Big Data is a term that’s thrown around a lot by vendors, thought leaders and the press—so much so that it’s nearly lost all meaning. In fact, most people skip “big” and immediately discuss how it’s about more than just the amount of data (and it is). That said, we should take a moment to recognize what true big data scale means.
Today we announced that Yahoo is using Hunk to analyze 600 petabytes (yes, that’s a “p”) of data in Hadoop and is analyzing over 150 terabytes per day with Splunk Enterprise. That’s real scale, and Yahoo is using the Splunk platform to get there. But while the amount is interesting, what’s really compelling is how the company is using the data.
With Hunk, the company is tracking and improving the performance and stability of its grid system, and tracking the system metrics of all of its clusters. Yahoo uses analytics on Hadoop to visually browse complex tables, meet SLAs and gain insights into historical resources. By using Hunk, the company is saving millions of dollars per year in hardware provisioning alone.

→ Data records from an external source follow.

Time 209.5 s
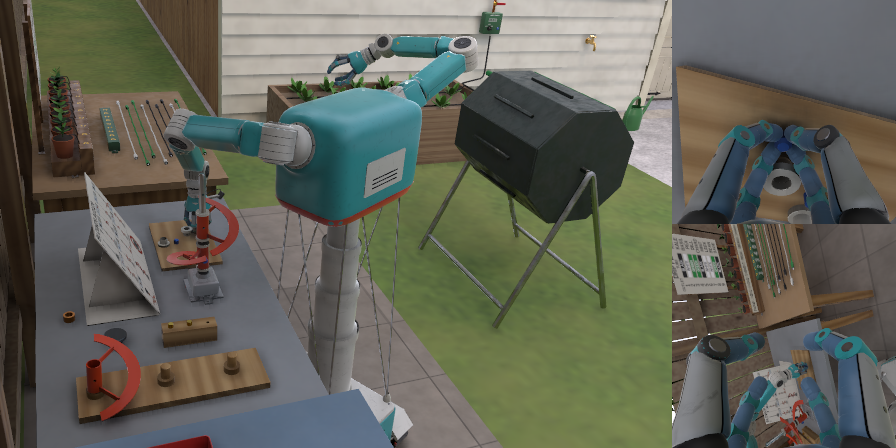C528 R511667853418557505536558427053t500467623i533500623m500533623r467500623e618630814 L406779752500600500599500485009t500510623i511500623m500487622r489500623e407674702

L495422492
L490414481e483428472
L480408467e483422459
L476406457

Yahoo has also deployed Splunk Enterprise as its platform for machine data. Teams ranging from IT operations, infrastructure, products and security are using Splunk Enterprise to maximize revenue by understanding customer preferences, advertising and marketing campaign popularity, and click through rates, while also addressing IT workflow issues.
By implementing Hunk and Splunk Enterprise, Yahoo is pushing the boundaries of data analytics on the “big” side of big data, but in a way that’s also addressing core needs of the business. That’s the full power of big data—and the power of the Splunk platform.